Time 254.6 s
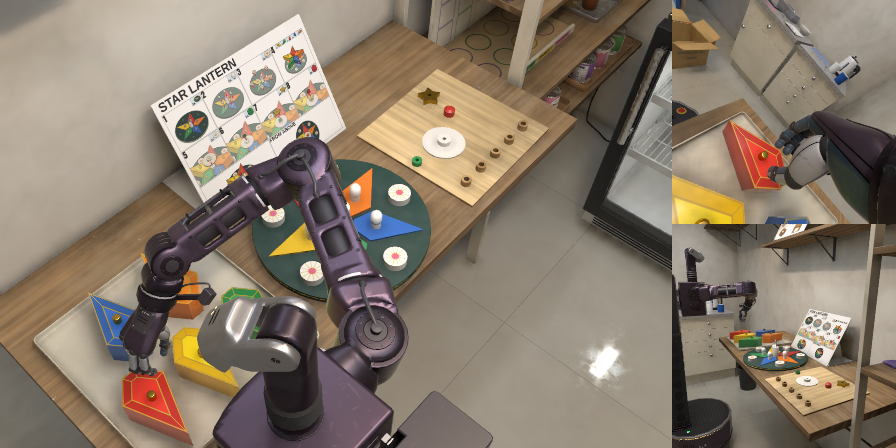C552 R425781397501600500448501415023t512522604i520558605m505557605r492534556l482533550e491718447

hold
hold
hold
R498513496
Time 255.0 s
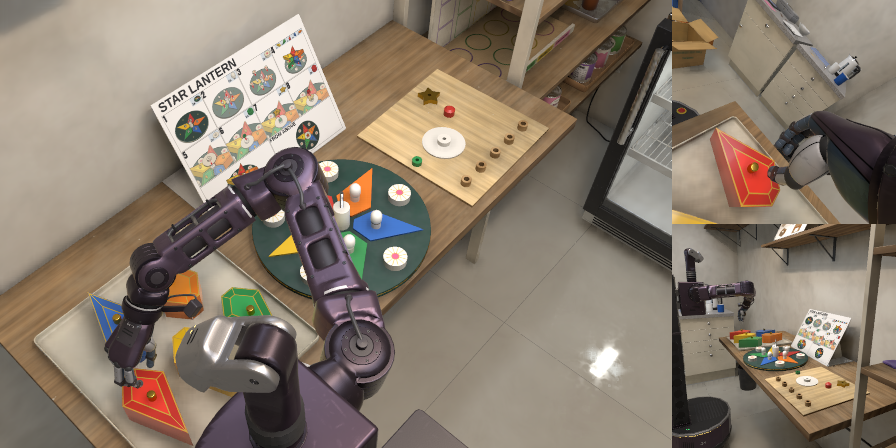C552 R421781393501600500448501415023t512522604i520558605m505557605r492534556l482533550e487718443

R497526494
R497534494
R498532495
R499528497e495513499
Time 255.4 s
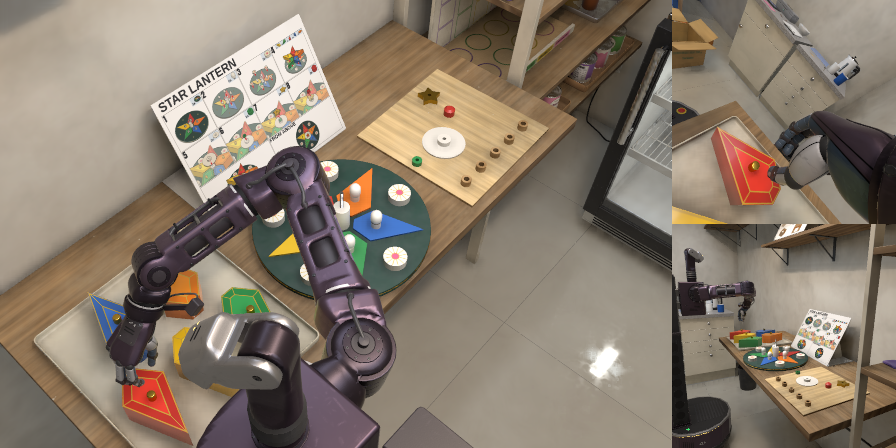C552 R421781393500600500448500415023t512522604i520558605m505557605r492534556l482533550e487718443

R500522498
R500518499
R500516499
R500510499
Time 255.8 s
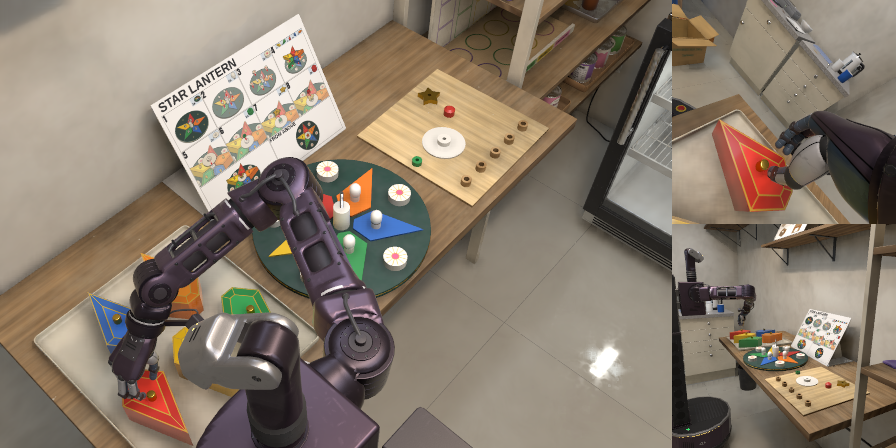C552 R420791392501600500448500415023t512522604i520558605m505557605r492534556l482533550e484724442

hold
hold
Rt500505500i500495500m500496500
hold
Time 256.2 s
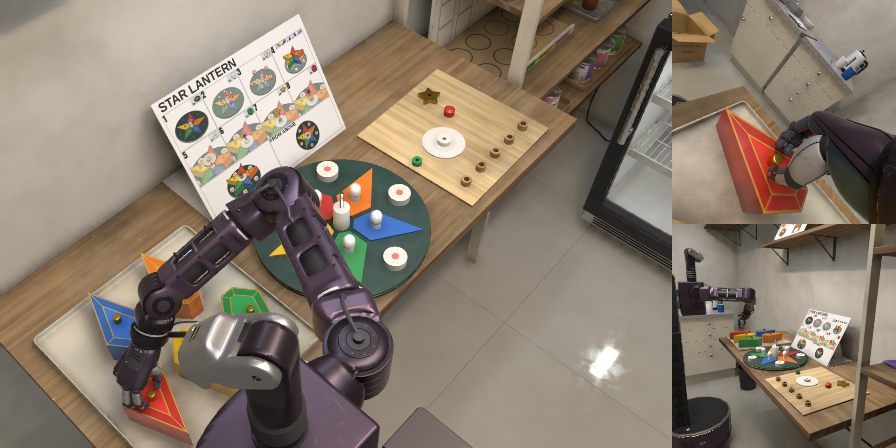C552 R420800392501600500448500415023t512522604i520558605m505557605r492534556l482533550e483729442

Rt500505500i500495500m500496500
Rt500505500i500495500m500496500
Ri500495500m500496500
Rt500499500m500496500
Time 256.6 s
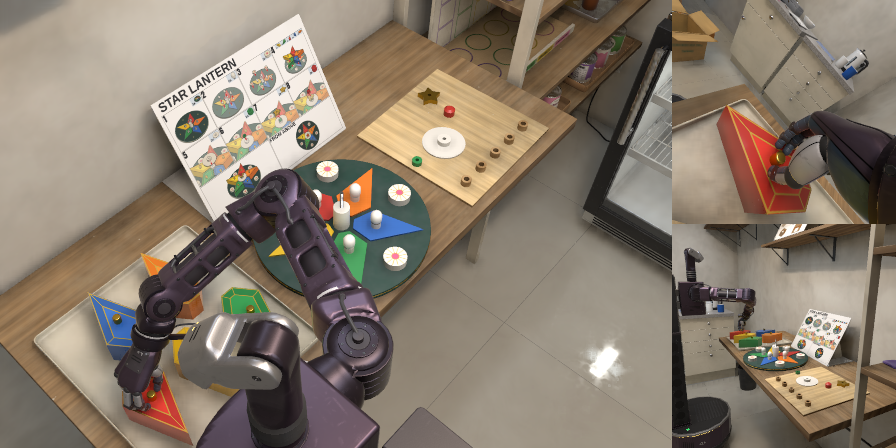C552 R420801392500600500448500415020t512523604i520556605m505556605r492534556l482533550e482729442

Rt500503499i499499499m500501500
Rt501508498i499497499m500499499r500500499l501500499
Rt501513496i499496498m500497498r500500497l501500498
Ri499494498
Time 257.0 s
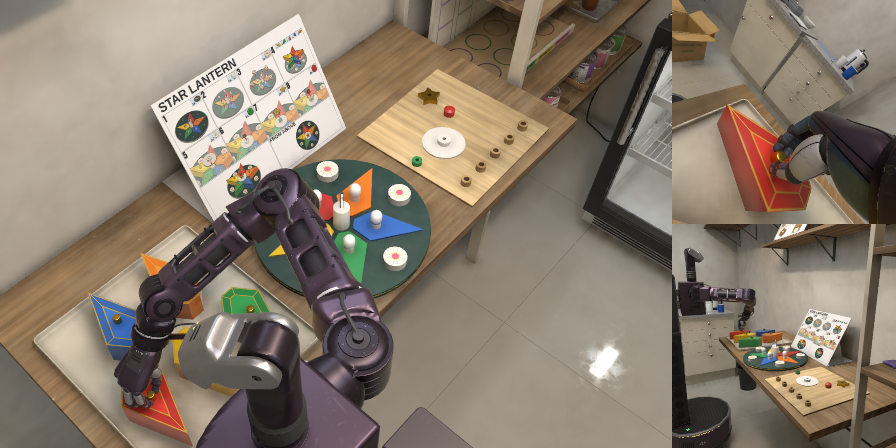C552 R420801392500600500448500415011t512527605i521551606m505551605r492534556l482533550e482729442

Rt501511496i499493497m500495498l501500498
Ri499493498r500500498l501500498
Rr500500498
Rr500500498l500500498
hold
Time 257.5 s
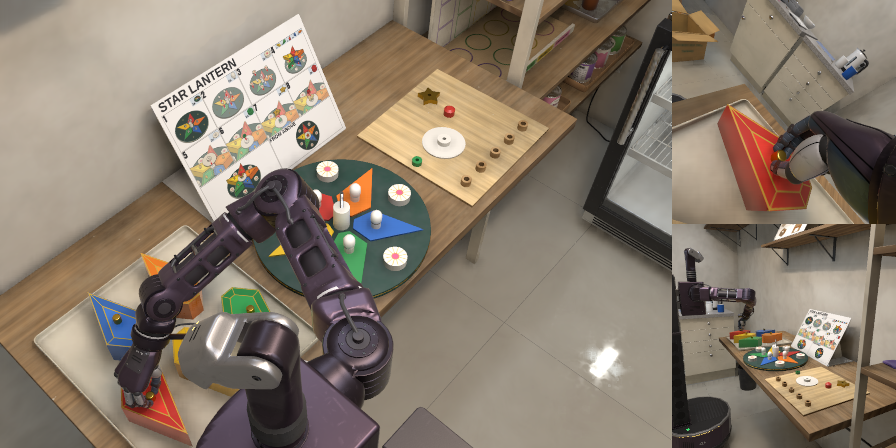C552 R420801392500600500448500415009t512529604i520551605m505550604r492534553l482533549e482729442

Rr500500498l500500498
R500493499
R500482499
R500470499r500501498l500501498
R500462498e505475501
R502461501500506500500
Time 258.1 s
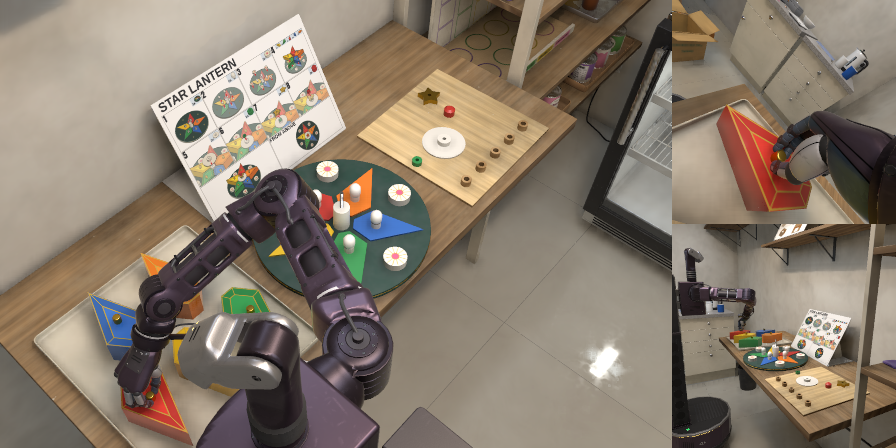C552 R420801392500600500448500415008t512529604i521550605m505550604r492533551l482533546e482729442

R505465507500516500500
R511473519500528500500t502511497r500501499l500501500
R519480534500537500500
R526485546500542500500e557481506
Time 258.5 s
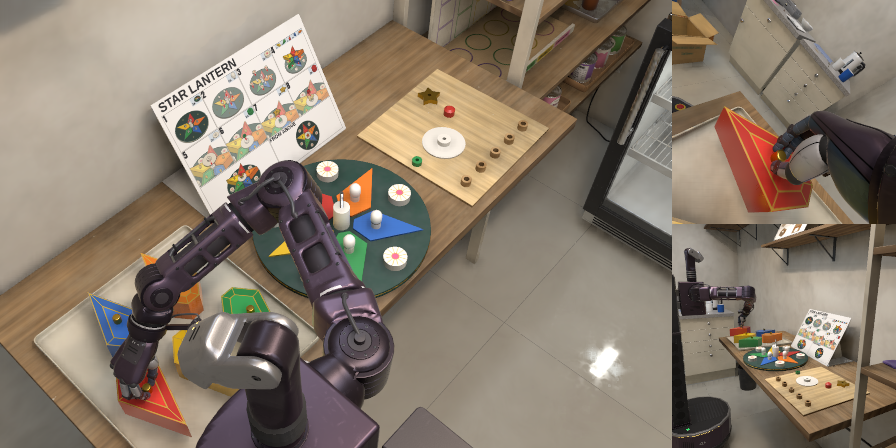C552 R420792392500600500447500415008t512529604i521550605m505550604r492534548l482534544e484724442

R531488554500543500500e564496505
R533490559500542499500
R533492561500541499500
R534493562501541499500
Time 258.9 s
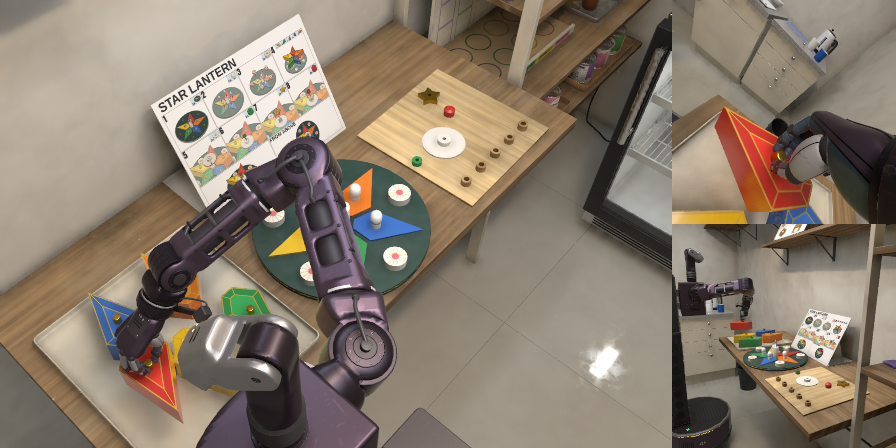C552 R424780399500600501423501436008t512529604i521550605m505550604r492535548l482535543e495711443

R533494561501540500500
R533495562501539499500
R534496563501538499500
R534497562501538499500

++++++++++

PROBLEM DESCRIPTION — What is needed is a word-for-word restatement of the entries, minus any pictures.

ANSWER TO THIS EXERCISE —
Time 254.6 s
C552 R425781397501600500448501415023t512522604i520558605m505557605r492534556l482533550e491718447

hold
hold
hold
R498513496
Time 255.0 s
C552 R421781393501600500448501415023t512522604i520558605m505557605r492534556l482533550e487718443

R497526494
R497534494
R498532495
R499528497e495513499
Time 255.4 s
C552 R421781393500600500448500415023t512522604i520558605m505557605r492534556l482533550e487718443

R500522498
R500518499
R500516499
R500510499
Time 255.8 s
C552 R420791392501600500448500415023t512522604i520558605m505557605r492534556l482533550e484724442

hold
hold
Rt500505500i500495500m500496500
hold
Time 256.2 s
C552 R420800392501600500448500415023t512522604i520558605m505557605r492534556l482533550e483729442

Rt500505500i500495500m500496500
Rt500505500i500495500m500496500
Ri500495500m500496500
Rt500499500m500496500
Time 256.6 s
C552 R420801392500600500448500415020t512523604i520556605m505556605r492534556l482533550e482729442

Rt500503499i499499499m500501500
Rt501508498i499497499m500499499r500500499l501500499
Rt501513496i499496498m500497498r500500497l501500498
Ri499494498
Time 257.0 s
C552 R420801392500600500448500415011t512527605i521551606m505551605r492534556l482533550e482729442

Rt501511496i499493497m500495498l501500498
Ri499493498r500500498l501500498
Rr500500498
Rr500500498l500500498
hold
Time 257.5 s
C552 R420801392500600500448500415009t512529604i520551605m505550604r492534553l482533549e482729442

Rr500500498l500500498
R500493499
R500482499
R500470499r500501498l500501498
R500462498e505475501
R502461501500506500500
Time 258.1 s
C552 R420801392500600500448500415008t512529604i521550605m505550604r492533551l482533546e482729442

R505465507500516500500
R511473519500528500500t502511497r500501499l500501500
R519480534500537500500
R526485546500542500500e557481506
Time 258.5 s
C552 R420792392500600500447500415008t512529604i521550605m505550604r492534548l482534544e484724442

R531488554500543500500e564496505
R533490559500542499500
R533492561500541499500
R534493562501541499500
Time 258.9 s
C552 R424780399500600501423501436008t512529604i521550605m505550604r492535548l482535543e495711443

R533494561501540500500
R533495562501539499500
R534496563501538499500
R534497562501538499500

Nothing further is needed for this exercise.